On February 18, the IETF (Internet Engineering Task Force) announced the final specifications for HTTP/2. The aim of this new protocol was to speed up the web. A good thing for webperf! We’ve been helping websites make the transition to HTTP/2.
The major advances of HTTP/2
With the finalization of HTTP/2, deployment began in early 2016 and is now deployed on the majority of browsers.
The major changes in this new protocol are:
- compression of request and response headers: bandwidth is reduced
- multiplexing of requests to the server: multiple connections between the client and the server are no longer necessary, and requests are made simultaneously, without any limit, by the browser. In this way, a low-priority resource (such as an image) no longer blocks a higher-priority resource (such as CSS).
- push of resources from the server to the browser: even before the browser requests them (for example, the server sends CSS and JS referenced in the same page before the browser has analyzed it).

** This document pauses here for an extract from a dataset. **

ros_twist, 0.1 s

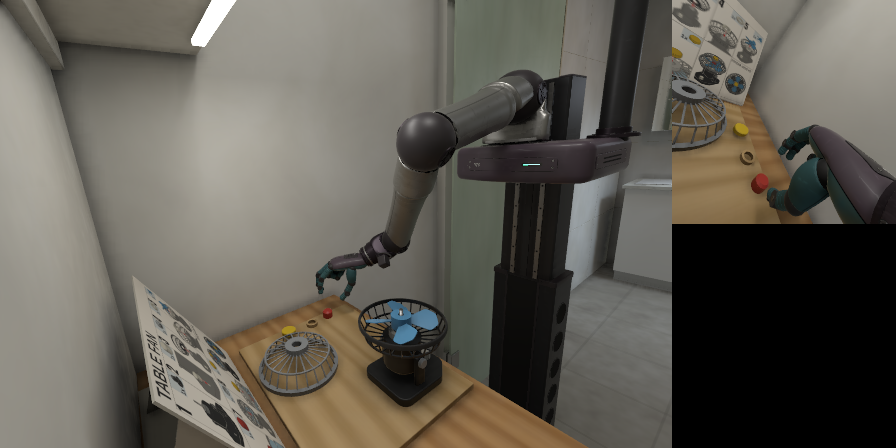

Fasterize has deployed HTTP/2 on its engine
Fasterize activated HTTP/2 on its default engine several months ago. As you can see from the image below, HTTP/2 enables all resources to be downloaded in parallel.
This intermediate step has enabled the sites we optimize to switch smoothly to the new HTTP/2 protocol and see their pages load faster, without any additional modifications.
In this same example, the gains in loading time and Speed Index are far from negligible (-14% and -30% respectively).